Tennessee crashes involving cell phone or two-way radio use saw an increase of almost 90 percent during the last five years. In December, the National Transportation Safety Board released a recommendation for states to enact laws banning wireless device use for all drivers. AAA claims that polls show that three in five Tennessee voters support a law restricting cell phone usage to just hands-free devices while driving (61 percent).
On impaired driving, AAA reports 283 people died in Tennessee traffic crashes involving a driver with a blood alcohol concentration of .08 or higher. Their polls reflect that almost three-fourths of Tennessee voters favor an Administrative License Revocation System (ALR).

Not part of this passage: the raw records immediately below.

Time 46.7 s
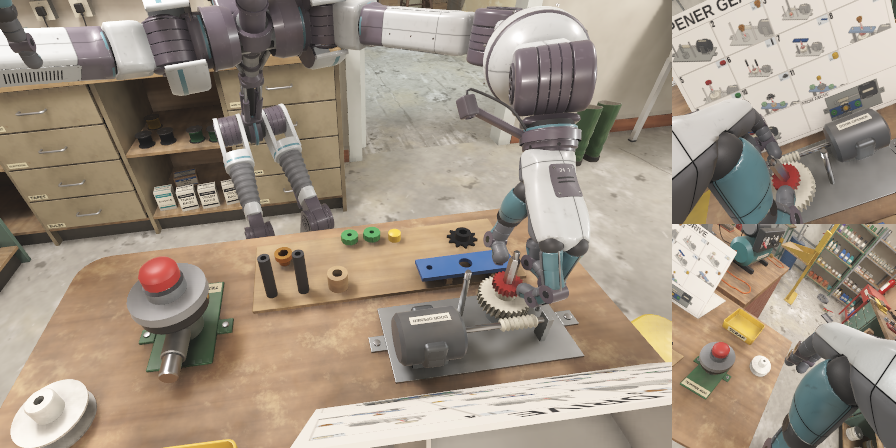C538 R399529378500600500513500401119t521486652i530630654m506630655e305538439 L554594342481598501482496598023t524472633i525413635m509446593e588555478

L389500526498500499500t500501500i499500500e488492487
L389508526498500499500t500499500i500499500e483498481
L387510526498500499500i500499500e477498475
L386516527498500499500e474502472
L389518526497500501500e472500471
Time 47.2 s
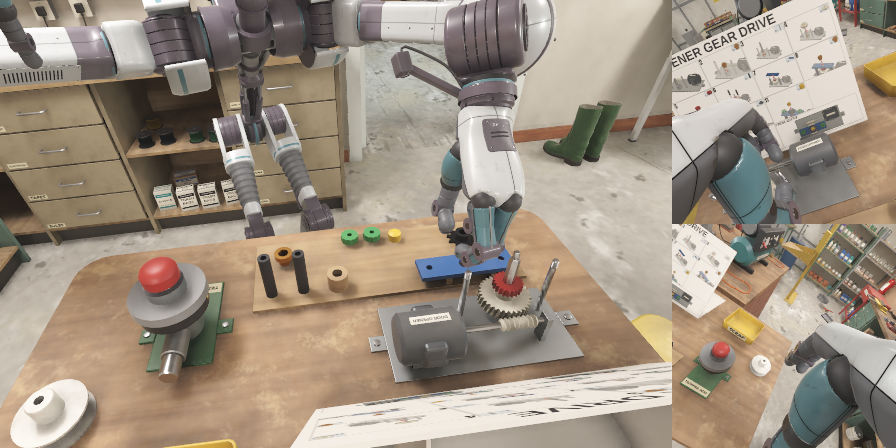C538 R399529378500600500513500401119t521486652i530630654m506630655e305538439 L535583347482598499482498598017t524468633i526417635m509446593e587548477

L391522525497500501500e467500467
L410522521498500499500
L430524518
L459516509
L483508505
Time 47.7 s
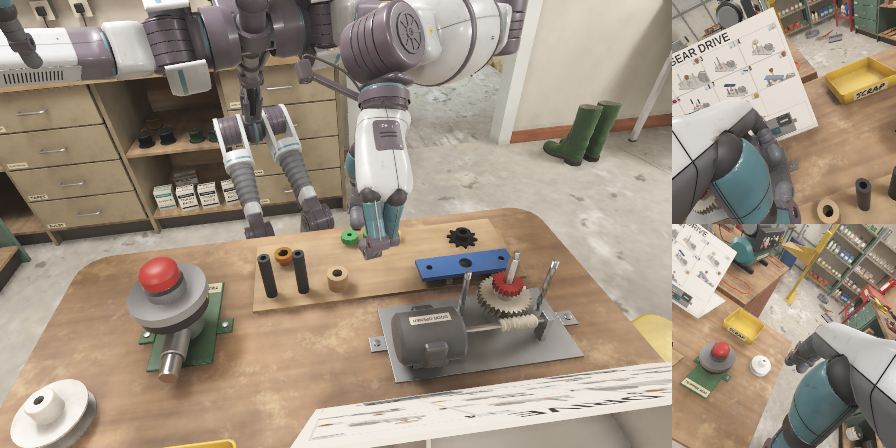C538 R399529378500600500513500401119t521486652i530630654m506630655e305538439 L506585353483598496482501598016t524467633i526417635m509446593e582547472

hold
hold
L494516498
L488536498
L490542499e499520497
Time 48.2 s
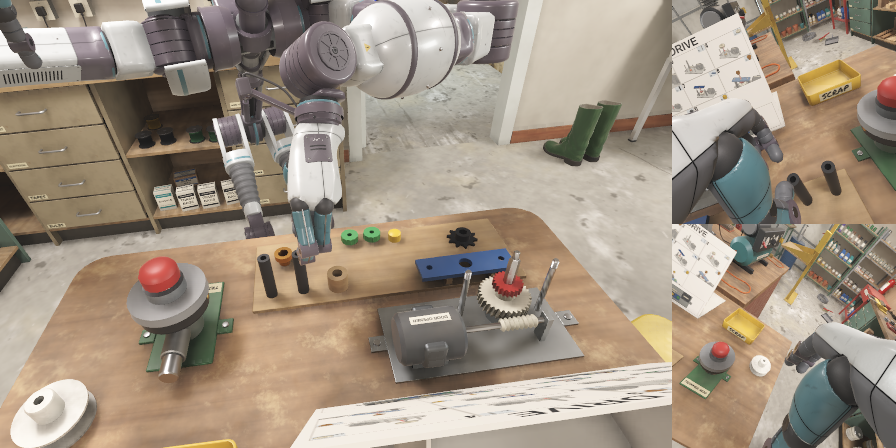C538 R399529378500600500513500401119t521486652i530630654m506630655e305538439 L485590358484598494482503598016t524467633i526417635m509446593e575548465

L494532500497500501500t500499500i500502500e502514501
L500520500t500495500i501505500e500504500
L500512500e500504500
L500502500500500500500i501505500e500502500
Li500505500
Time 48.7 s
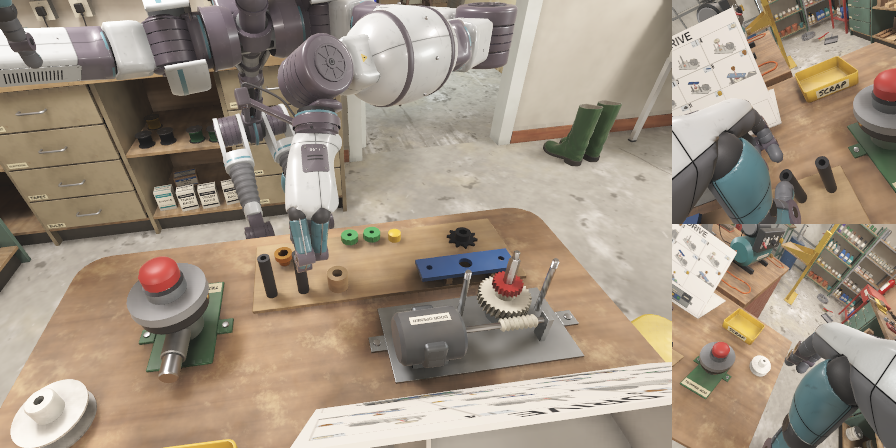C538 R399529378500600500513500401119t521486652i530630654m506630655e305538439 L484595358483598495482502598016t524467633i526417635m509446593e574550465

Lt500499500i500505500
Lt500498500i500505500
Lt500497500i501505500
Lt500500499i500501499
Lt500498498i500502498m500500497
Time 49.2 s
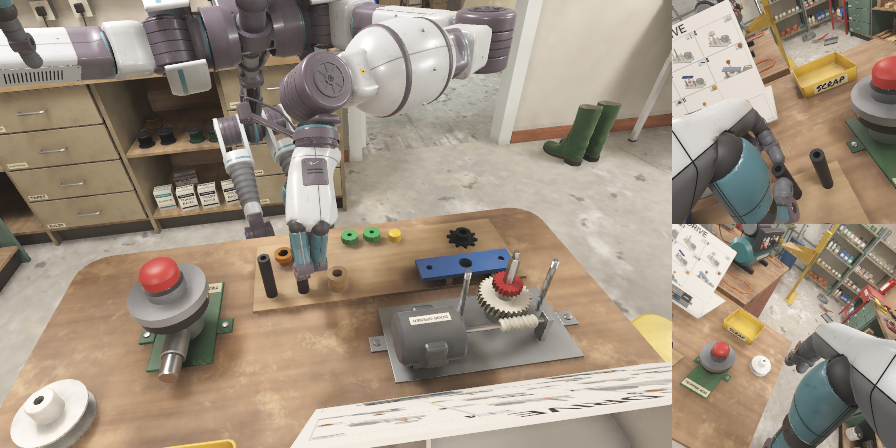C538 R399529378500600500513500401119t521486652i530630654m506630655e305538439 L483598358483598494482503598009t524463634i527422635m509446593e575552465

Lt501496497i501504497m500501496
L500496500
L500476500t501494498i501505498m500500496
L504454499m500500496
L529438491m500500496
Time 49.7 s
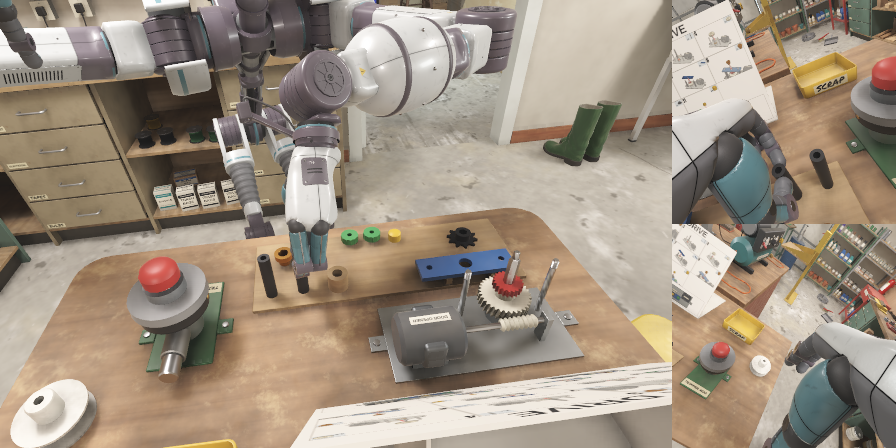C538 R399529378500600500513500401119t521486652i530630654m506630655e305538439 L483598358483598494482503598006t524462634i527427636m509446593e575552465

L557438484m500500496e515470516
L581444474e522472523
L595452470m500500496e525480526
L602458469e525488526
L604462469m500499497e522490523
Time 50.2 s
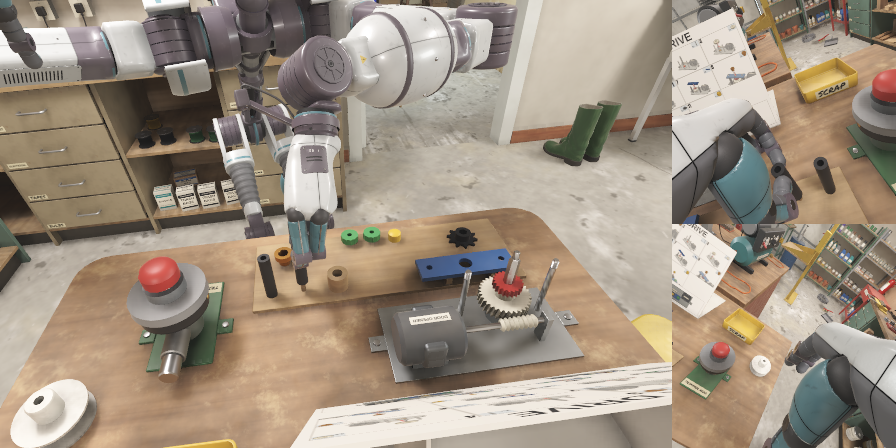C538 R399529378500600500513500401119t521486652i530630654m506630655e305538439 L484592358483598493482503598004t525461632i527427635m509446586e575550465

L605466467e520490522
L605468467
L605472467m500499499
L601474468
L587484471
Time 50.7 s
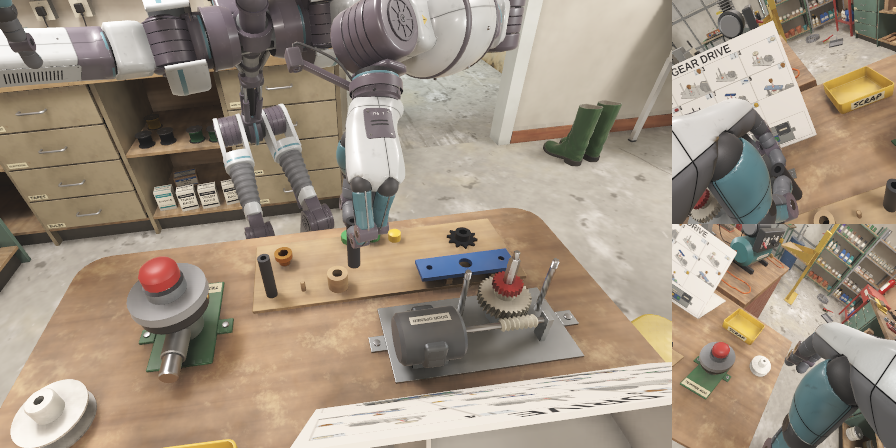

Finally, AAA reported that federal funding for roads in states is still uncertain as Congress is now considering the eighth extension of SAFETEA-LU. The road program is scheduled to end on March 31. The U.S. Senate has advanced a bill reauthorizing the nation’s surface transportation system for two years with action expected in early 2012. The U.S. House leadership has pledged to move a multi-year reauthorization bill in early 2012.
Issues in Brief
Tennessee tops states for business – “Tennessee’s low cost of living, fourth lowest state and local tax burden and manageable budget gap places it first in this year’s tax and regulation rankings,” according to the U.S. Chamber of Commerce report “Enterprising States 2011.” The report said, “The home state of country music and Elvis’ Graceland has long been known for its business-friendly legislature and for how its Commissioners of Economic Development and Revenue work together to make this ‘no surprises’ regulatory policy possible.”
THEC — The Senate Education Committee heard testimony from Tennessee Higher Education Commission’s (THEC’s) Rich Rhoda regarding the capital funding formula for higher education. THEC has recommended a $2.1 billion five-year plan, of which $1.8 billion would be derived from state funds. They have recommended three outlay projects totaling $245 million, of which $205 million would be derived from state funds for the 2012-13 budget year and 55 maintenance projects totaling $84 million, for a combined total of $289 million. Higher education has 58 million square feet of space in 2,200 buildings statewide. The ambitious proposal has been sent to Governor Bill Haslam who will consider the matter as he unveils his 2012-2013 budget.
STEM – The General Assembly’s first Science, Technology, Engineering and Math (STEM) Caucus will meet on January 23. The Education Caucus, which will be chaired by Senator Jim Tracy (R-Murfreesboro) will study how to promote proficiency in these subject areas in Tennessee schools. Statistics show that students who perform better in math and science in elementary school have greater success in graduating from high school and college. The Caucus is the first of its kind nationwide. By 2014, three-fourths of the fastest growing occupations in the U.S. will be in fields that require proficient math or science skills. Tennessee must prepare students to compete successfully for these jobs.